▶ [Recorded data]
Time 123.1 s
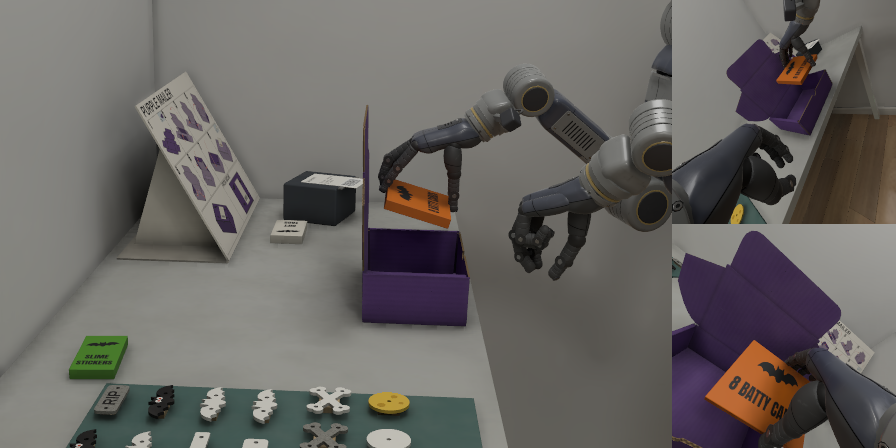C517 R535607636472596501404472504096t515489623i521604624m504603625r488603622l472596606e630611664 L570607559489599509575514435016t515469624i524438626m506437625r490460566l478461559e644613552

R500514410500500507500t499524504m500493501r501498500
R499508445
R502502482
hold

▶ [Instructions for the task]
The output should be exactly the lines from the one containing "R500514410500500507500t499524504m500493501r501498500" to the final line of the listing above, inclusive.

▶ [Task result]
R500514410500500507500t499524504m500493501r501498500
R499508445
R502502482
hold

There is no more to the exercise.